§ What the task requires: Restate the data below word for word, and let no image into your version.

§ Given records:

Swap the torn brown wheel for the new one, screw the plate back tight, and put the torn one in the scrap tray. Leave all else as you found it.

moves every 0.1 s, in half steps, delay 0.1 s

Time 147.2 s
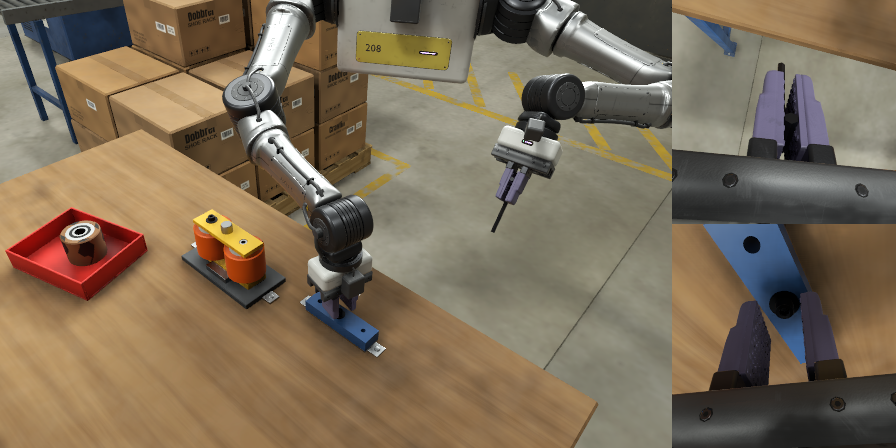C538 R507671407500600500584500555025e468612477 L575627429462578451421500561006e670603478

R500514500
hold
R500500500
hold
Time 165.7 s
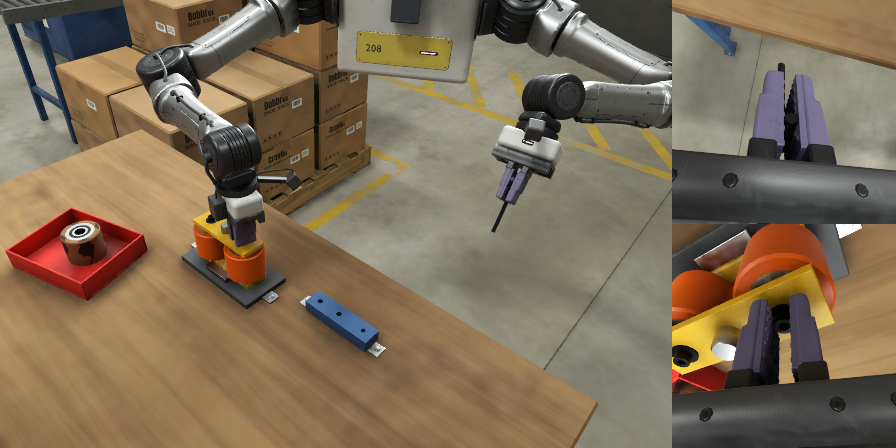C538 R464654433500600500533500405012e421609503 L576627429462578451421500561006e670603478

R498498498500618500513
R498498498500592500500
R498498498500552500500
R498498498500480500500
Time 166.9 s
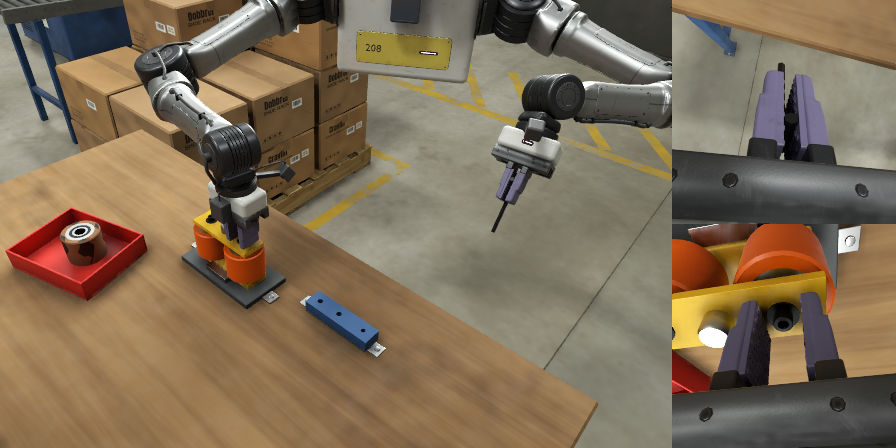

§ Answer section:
Swap the torn brown wheel for the new one, screw the plate back tight, and put the torn one in the scrap tray. Leave all else as you found it.

moves every 0.1 s, in half steps, delay 0.1 s

Time 147.2 s
C538 R507671407500600500584500555025e468612477 L575627429462578451421500561006e670603478

R500514500
hold
R500500500
hold
Time 165.7 s
C538 R464654433500600500533500405012e421609503 L576627429462578451421500561006e670603478

R498498498500618500513
R498498498500592500500
R498498498500552500500
R498498498500480500500
Time 166.9 s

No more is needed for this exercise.